Gospel

To serve without expecting anything. 25th Sunday in Ordinary Time (A)

Joseph Evans comments on the readings for the 25th Sunday in Ordinary Time and Luis Herrera offers a short video homily.

Joseph Evans-September 21, 2023-Reading time: 2 minutes

"Seek the Lord while he allows himself to be found, call upon him while he is near.". This is what the prophet Isaiah tells us in today's first reading. But "seek the Lord" is also to respond to their search for us. Failure to do so could condemn our life, or part of it, to frustration and waste. The Gospel teaches us that God calls us at particular times and moments and, if we are negligent, we may fail to respond to those calls. God also seeks us to participate in his work, as laborers in his vineyard.

Based on the labor practices of the time, Jesus teaches us a parable that gives us many lessons about human response to God and our sensitivity or not to his calls. Some people are willing to work from the first moment. These may be those who embrace their vocation - to the priesthood or other forms of apostolic celibacy, or to marriage - at an early age. But others may be slower to discover it, perhaps not without a certain amount of guilt. This is suggested by the fact that Jesus told us that those men were "out of work"Why delay a single moment in responding to God's call? To do so, even if only for a few months or years, is a waste of our talents and leads us to miss precious opportunities to participate in God's work.
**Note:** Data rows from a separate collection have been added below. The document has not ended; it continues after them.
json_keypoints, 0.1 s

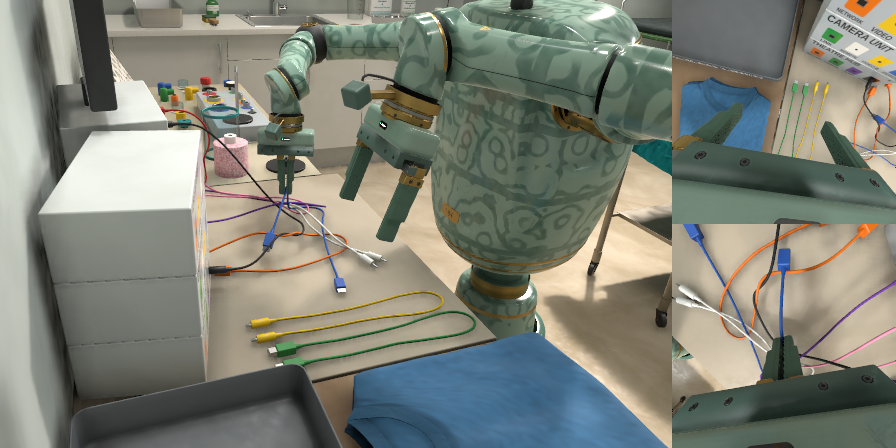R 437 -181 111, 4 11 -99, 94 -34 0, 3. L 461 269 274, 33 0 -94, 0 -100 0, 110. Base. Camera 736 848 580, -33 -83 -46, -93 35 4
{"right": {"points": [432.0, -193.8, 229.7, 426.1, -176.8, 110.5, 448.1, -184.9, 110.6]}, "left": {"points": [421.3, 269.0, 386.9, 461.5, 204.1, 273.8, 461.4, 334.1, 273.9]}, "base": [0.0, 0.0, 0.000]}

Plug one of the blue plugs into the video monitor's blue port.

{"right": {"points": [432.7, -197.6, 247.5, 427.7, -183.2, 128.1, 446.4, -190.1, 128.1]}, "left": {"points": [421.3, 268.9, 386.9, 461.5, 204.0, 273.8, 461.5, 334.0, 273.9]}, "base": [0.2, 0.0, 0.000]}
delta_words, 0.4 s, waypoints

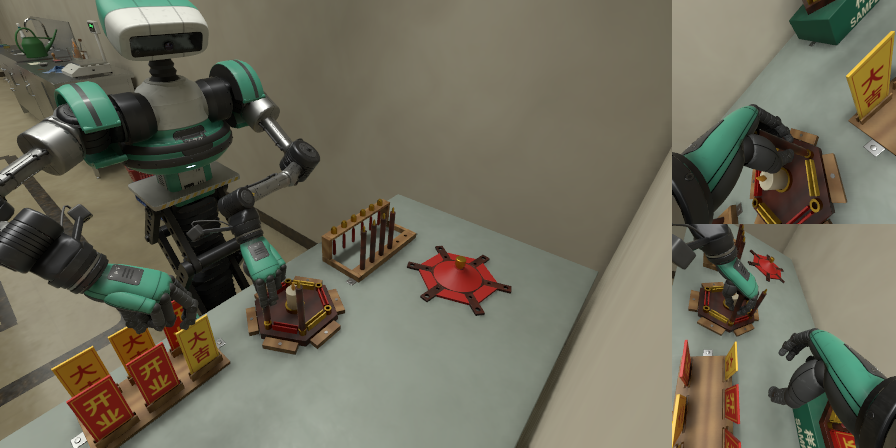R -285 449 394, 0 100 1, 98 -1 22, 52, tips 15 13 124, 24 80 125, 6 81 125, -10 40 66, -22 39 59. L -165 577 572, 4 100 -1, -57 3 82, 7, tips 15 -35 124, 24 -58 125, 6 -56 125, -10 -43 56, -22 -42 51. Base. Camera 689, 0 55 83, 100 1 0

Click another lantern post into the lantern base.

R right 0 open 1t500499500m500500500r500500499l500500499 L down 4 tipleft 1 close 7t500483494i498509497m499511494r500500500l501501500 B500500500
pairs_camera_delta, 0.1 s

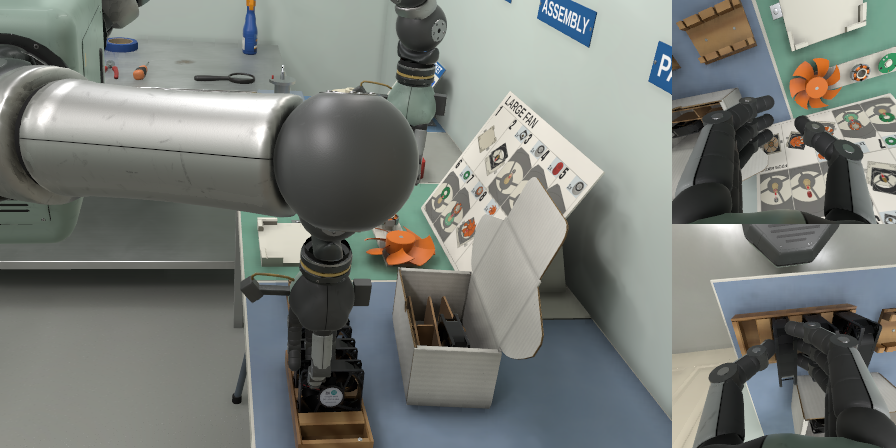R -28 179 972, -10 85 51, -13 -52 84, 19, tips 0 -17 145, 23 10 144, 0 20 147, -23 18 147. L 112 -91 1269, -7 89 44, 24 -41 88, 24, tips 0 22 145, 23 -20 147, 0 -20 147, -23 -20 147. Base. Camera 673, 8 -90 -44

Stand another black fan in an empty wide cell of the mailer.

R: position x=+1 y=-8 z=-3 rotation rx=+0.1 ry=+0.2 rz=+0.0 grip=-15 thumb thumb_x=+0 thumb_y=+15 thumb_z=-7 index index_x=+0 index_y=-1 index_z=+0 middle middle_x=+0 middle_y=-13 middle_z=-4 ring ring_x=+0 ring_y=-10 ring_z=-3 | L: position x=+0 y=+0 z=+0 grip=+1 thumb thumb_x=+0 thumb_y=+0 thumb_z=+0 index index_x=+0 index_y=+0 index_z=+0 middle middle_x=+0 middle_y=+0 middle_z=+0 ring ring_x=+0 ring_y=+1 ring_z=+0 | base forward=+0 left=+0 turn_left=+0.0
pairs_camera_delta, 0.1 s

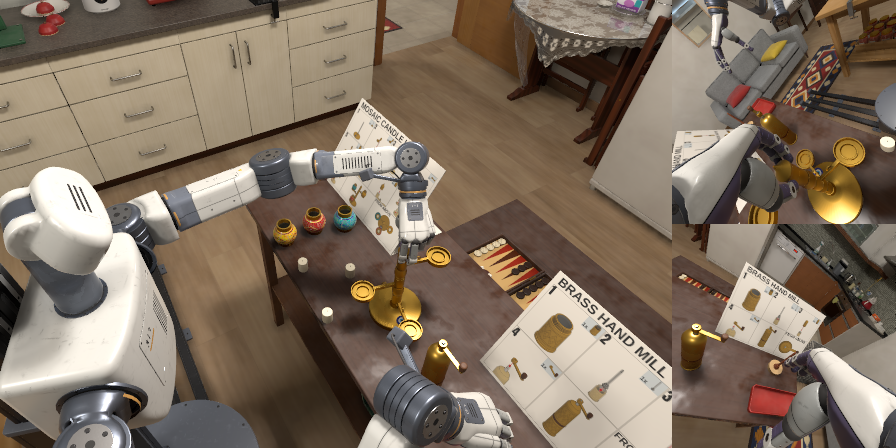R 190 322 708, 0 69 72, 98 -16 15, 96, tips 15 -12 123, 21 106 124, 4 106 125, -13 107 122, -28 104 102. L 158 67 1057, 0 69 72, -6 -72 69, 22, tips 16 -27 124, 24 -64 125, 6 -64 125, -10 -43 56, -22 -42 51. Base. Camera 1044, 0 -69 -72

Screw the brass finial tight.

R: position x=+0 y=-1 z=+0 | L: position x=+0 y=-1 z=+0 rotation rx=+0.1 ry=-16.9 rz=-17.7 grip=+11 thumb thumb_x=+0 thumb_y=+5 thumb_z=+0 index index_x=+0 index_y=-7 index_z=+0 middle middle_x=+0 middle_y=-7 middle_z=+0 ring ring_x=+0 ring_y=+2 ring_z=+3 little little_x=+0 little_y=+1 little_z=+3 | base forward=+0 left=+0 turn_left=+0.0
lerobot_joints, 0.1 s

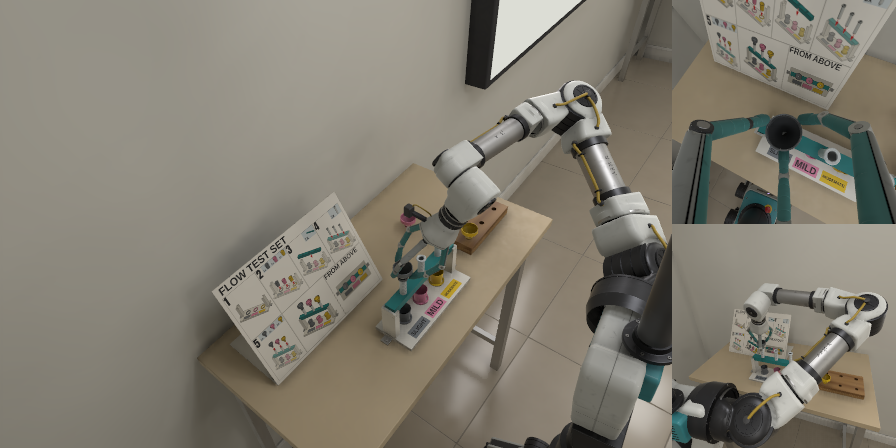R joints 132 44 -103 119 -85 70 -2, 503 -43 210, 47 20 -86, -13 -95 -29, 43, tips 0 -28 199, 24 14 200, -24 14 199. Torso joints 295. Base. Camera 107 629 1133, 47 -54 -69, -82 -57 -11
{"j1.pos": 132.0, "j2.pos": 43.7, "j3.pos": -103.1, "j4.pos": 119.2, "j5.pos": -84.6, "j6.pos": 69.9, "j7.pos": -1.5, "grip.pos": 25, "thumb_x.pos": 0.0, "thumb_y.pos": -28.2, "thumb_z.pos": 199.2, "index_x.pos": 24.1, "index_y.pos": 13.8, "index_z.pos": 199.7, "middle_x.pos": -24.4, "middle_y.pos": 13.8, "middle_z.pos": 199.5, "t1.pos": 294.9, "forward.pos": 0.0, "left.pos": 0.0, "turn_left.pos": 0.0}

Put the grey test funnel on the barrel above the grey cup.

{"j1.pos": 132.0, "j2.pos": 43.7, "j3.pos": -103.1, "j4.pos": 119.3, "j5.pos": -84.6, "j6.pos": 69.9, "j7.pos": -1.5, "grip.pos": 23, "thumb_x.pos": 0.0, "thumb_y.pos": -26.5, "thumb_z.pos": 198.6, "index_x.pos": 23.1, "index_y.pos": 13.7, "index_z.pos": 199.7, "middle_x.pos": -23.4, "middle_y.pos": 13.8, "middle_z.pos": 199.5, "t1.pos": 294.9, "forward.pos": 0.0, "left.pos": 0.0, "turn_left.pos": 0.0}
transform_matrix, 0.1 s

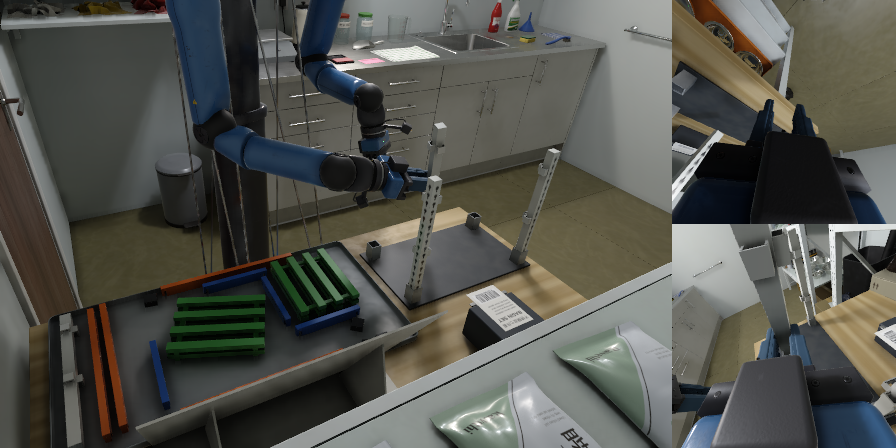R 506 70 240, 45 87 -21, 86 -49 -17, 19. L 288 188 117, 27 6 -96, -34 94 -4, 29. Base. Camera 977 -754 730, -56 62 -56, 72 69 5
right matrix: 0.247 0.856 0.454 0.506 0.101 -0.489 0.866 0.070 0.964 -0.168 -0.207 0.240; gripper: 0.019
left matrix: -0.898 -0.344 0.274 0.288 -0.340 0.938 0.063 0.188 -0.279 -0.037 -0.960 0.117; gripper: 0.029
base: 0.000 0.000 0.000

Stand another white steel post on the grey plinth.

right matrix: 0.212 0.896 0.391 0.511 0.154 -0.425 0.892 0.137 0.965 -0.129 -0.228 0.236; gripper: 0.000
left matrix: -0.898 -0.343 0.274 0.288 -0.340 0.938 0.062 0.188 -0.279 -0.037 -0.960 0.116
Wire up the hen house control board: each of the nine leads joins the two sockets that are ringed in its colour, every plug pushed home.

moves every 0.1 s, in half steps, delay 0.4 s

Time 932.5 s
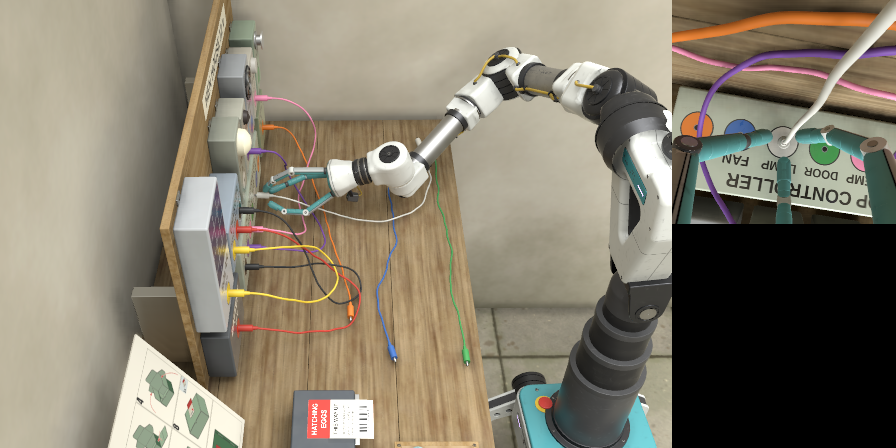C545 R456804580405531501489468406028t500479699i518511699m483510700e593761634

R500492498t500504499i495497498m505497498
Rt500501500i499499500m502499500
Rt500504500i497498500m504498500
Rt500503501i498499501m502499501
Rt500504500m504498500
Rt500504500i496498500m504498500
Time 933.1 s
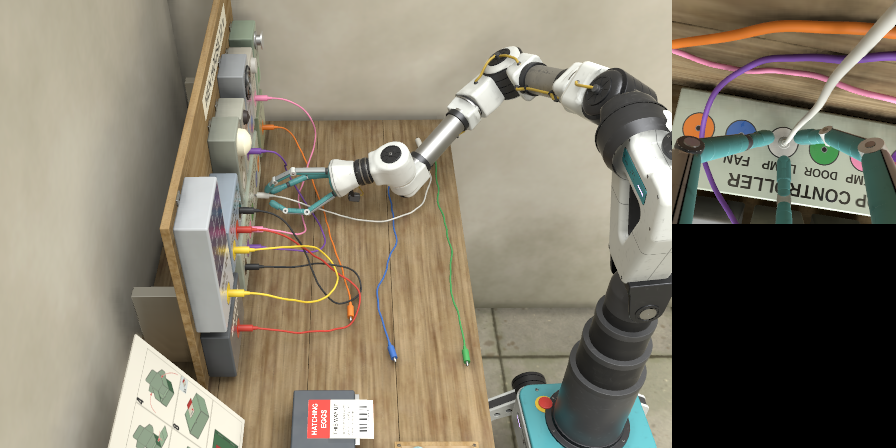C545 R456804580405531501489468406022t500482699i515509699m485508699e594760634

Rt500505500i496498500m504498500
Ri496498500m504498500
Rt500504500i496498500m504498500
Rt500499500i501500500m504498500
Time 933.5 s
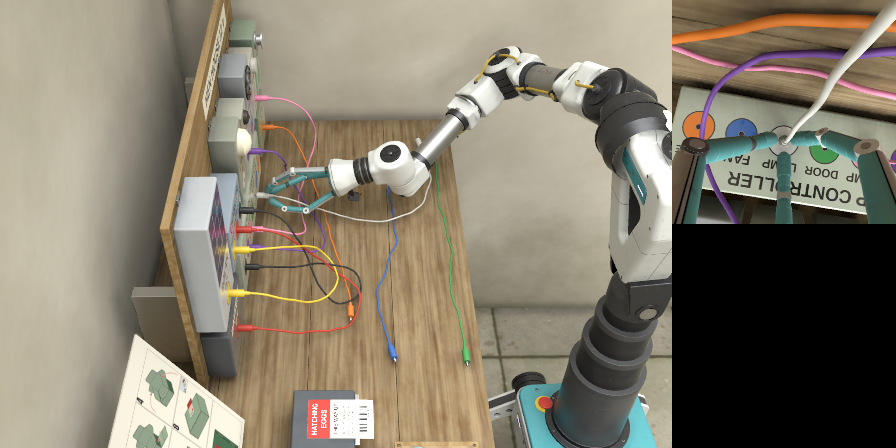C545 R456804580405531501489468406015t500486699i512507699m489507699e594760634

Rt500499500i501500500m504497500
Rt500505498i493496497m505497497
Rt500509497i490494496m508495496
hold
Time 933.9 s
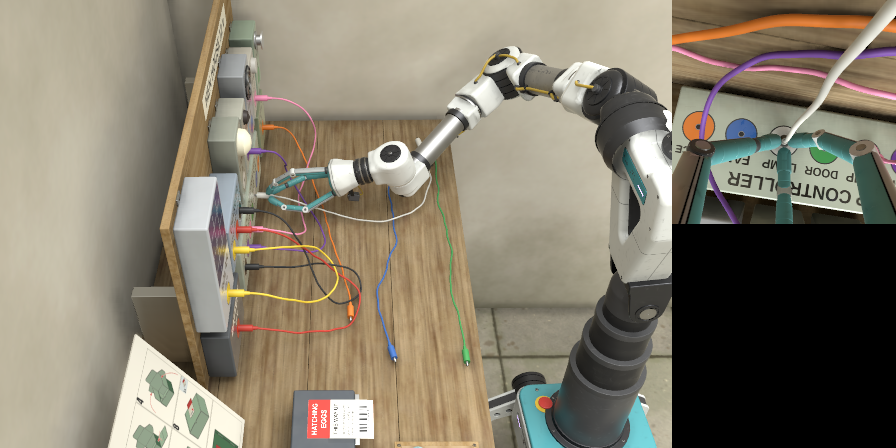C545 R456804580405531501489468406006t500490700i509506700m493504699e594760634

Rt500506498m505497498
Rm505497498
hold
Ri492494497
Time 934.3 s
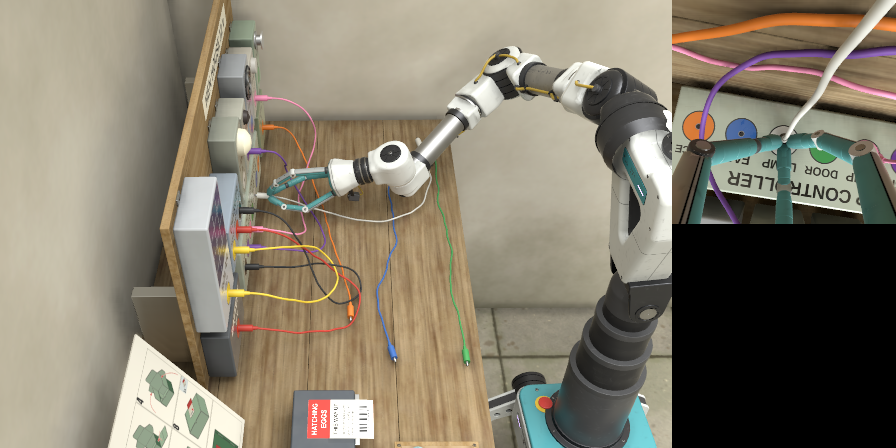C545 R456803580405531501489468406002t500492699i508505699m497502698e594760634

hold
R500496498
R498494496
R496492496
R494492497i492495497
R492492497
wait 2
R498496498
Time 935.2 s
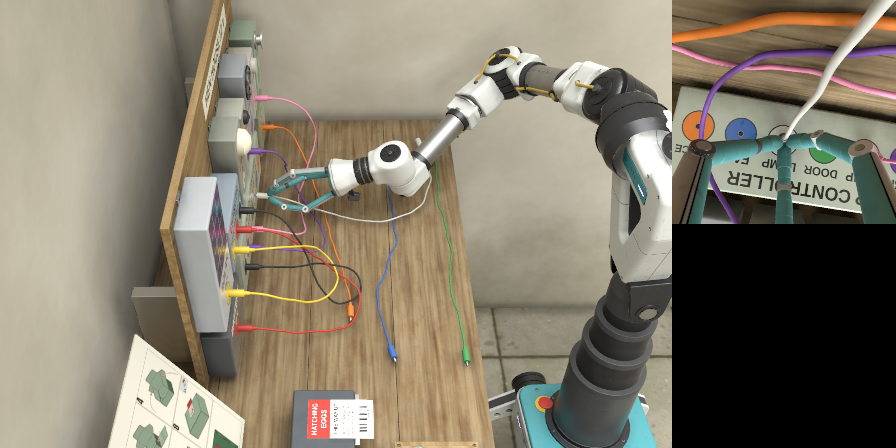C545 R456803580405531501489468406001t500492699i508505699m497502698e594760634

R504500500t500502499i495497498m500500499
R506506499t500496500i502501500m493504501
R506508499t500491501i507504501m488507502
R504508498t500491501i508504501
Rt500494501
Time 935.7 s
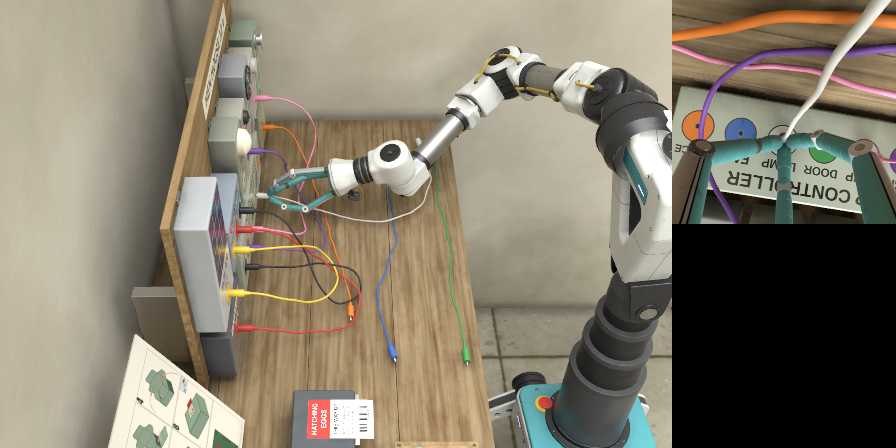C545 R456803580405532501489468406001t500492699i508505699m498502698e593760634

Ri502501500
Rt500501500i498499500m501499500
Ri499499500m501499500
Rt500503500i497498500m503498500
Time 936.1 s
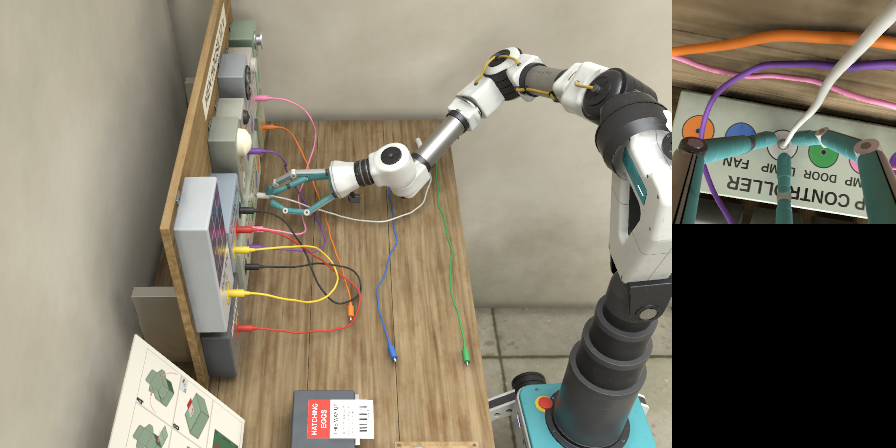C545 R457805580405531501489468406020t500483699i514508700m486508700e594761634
Others may lag even further behind. They are in God's radius, there in the marketplace, but they don't quite get the message that He has work for them, like Catholics who regularly go to Mass on Sundays, and even pray a little, but they fail to hear that God is calling them to do more.

Finally, the so-called "when it got dark"are people who have wasted their lives in sin or selfishness, or who have persistently found ways to elude God, even though He was always looking for them. They were there and He saw them, but they foolishly thought they had escaped His sight. But even for them a last-minute conversion is possible, and there are, thank God, souls who are converted near or at the point of death.

But the parable ends with a twist. God is so merciful that He may decide to reward latecomers with the same generosity as those who started earlier. He doesn't have to, but He could, because everything comes from Him, even our good deeds, so He can distribute His grace however He chooses. The "early risers" complain. "The latter have worked only an hour and you have treated them just as you have treated us, who have borne the brunt of the day and the embarrassment.". But here God gives a lesson to those of us who dedicate our lives to him at an early age. We should not think that we are better for doing so, or that we necessarily deserve more. Despite all their years of work, these people had forgotten a key truth: when we work for God, even when it is hard, we are not doing him a favor. On the contrary, the work itself is a blessing and part of our reward.

Homily on the readings of the 25th Sunday in Ordinary Time (A)

The priest Luis Herrera Campo offers its nanomiliaA short one-minute reflection for these Sunday readings.